Please have your reporters investigate whether/if and/or how much stock Gov. Terry Branstad owns in various health-insurance companies.

How could the man have been the president of a medical college without meeting some of the doctors who stand up for Medicare and Medicaid?

A man with several government pay and retirement incomes has no concept of issues confronting the working poor and the retired poor and the unemployed. God, help us all.  The governor does not represent the average Iowan, the multitude of poor Iowans, or even the financially well off who have any heart and soul.

Elsie Gauley Vega
Iowa City resident

The Chauncey sausage making is nasty

A free press is indeed necessary for a free people.  And Iowa City is fortunate to have at least four presses that feature local politics. Skaaren Cossé and Zack Tilly in the Feb. 20-March 6 Little Village reveal the Chauncey Matrix Tricks.

To decide among the three alternative [proposals], the councils planned to develop a “decision matrix.”  The preliminary matrix included five criteria to be considered, weighed by relative importance and scored for each proposal.

The breakdown of the proposed matrix can be found on the City Council website under the Jan. 8 work session.

However, when the council was ready to make its final decision, one council member alleges that his fellow councilors chose not to use the decision matrix and to move ahead without it.

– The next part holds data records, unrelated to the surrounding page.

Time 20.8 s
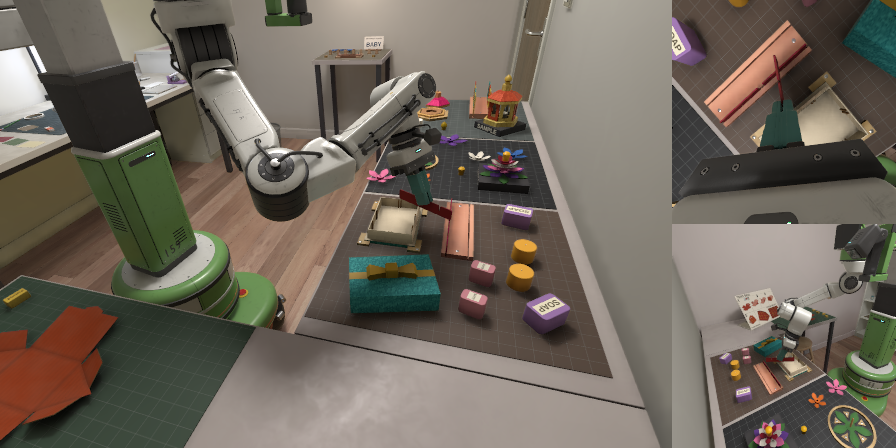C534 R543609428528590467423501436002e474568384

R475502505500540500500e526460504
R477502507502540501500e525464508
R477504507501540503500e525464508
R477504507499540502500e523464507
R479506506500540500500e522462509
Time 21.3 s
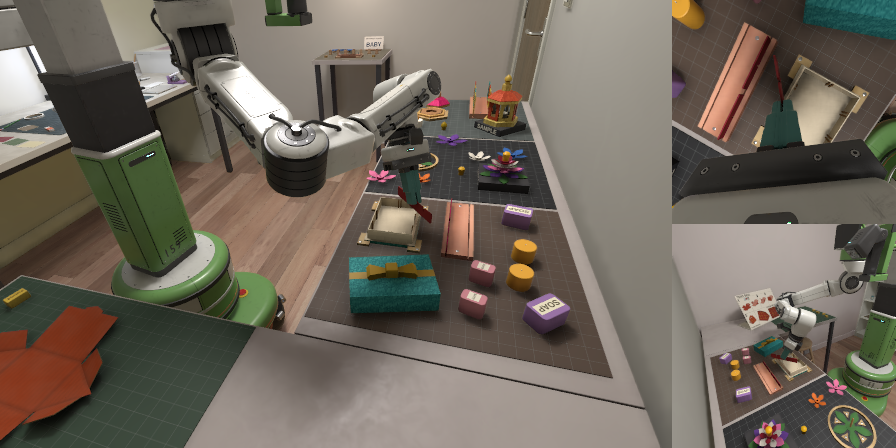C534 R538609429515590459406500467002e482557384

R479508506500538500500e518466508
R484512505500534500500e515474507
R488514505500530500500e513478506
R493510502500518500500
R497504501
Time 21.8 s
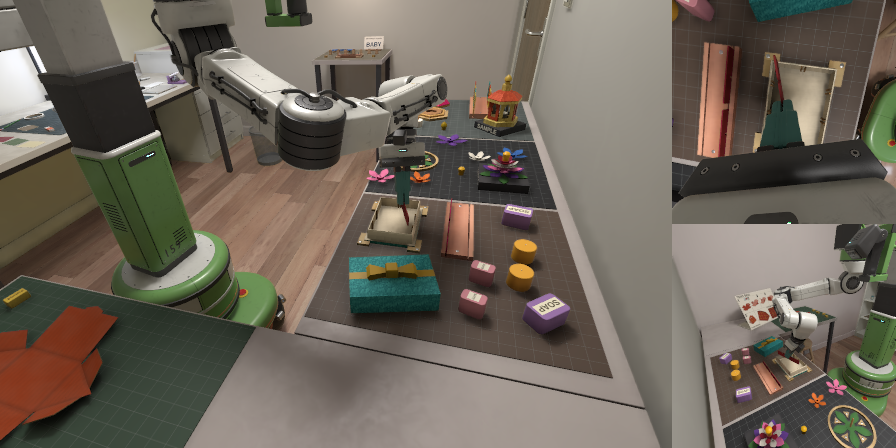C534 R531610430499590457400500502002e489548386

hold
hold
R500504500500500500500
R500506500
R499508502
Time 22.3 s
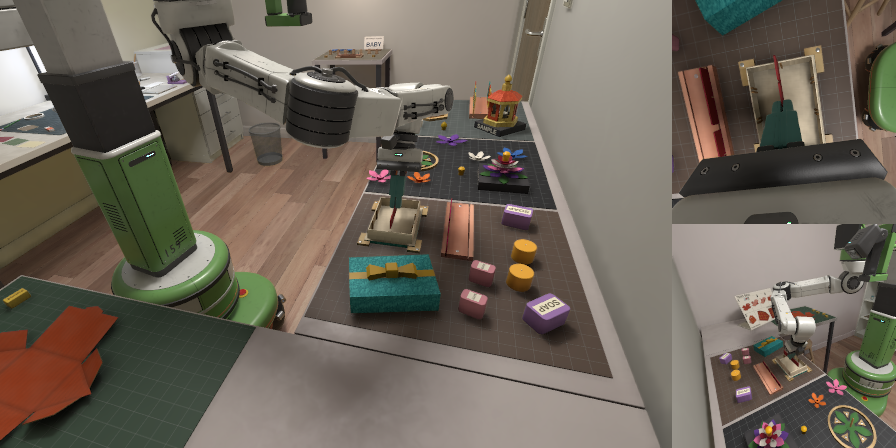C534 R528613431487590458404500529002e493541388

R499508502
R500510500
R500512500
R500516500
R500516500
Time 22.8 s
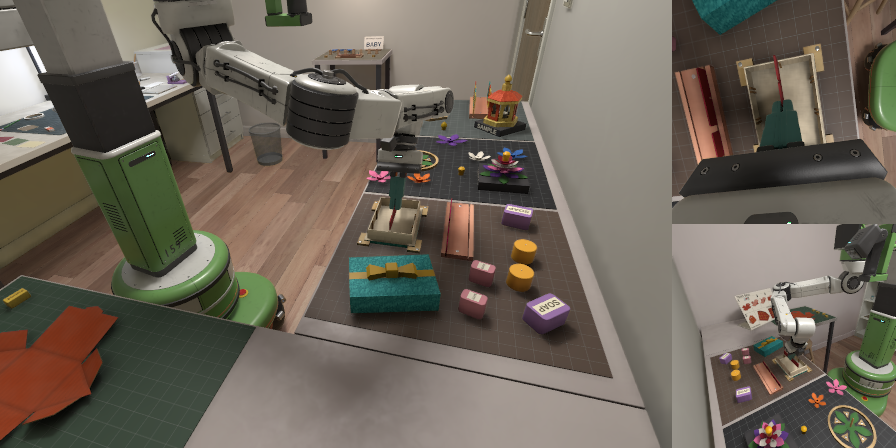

The five city councilors who preferred the Chauncey plan were able to approve that project with little debate and without presenting a concrete rationale or side-by-side comparison.

Even some who were heavily involved with the process were left scratching their heads about how this decision was made.

This abject lack of transparency in the council’s decision-making process has rightly angered opponents of the Chauncey, who feel that the city did not properly consider public concerns about the project or follow through on its promise to consider issues of cost and environmental impact, among others.  This dissatisfaction is compounded by the city’s history with development projects led by Iowa City super-developer Marc Moen.

At the time of this writing, none of the city councilors who supported the Chauncey had responded to our request for comment.

Cossé and Tilly conclude that things change, skylines change, neighborhoods change, it happens. The potential utility and beauty of the Chauncey is certainly debatable, the nature of Marc Moen’s impact and influence in Iowa City is debatable, too — the inadequacy of the city’s decision-making process is not. 

Hopefully, they conclude, Iowa City will continue to enjoy development opportunities like the one at College and Gilbert, but the City Council must justify its future decisions with greater transparency and a greater concern for public opinion. 

By ignoring its own decision process the council reeks of the Third World corruption politics that the Chauncey itself represents.  The only part of the world still welcoming skyscrapers is the Third World.

The fact that there was “little debate, concrete rationale or side-by-side comparison, left some councilors scratching their heads as to the outcome of rewarding the Moen Group’s plan,” is a sign of the five councilors’ predisposition toward the Chauncey. 

Moen is beside the point for now. It is the behavior of the council members that is in question because of their duplicitous behavior.

Now the citizens of the College Green Park neighborhood and the real-estate taxpayers of Iowa City may find themselves burdened aesthetically with a 20-story glass and chrome gargantuan blocking out the Sun and casting its long shadow into the taxpayers’ pocketbooks for decades.